Старший посол д-р Ран, высокопоставленный чиновник имперского министерства иностранных дел, прилетевший по личному поручению фюрера с особой миссией в Будапешт, третий день ждал аудиенции у регента Венгрии адмирала Хорти. Несмотря на все усилия Эдмунда Весенмайера — официально аккредитованного при регенте германского посла — двери королевского дворца, где находилась резиденция Хорти, были для личного представителя Гитлера пока закрыты.
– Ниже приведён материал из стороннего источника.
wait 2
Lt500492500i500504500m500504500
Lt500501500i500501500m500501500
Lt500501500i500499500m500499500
О причинах такой дипломатической холодности д-р Ран догадывался без особого труда: русские войска уже вступили на территорию Венгрии, и последний «верный союзник» рейха панически изыскивал возможность юркнуть в кусты. На Замковой горе в Буде — а именно там было «средоточие власти», в министерстве иностранных дел Венгрии, в залах и кабинетах парламента шла бесконечная суетливая возня. По нескольку раз в день заседали правительство и коронный совет, чувствовалось, что приближаются какие-то серьезные, может быть, даже решающие события.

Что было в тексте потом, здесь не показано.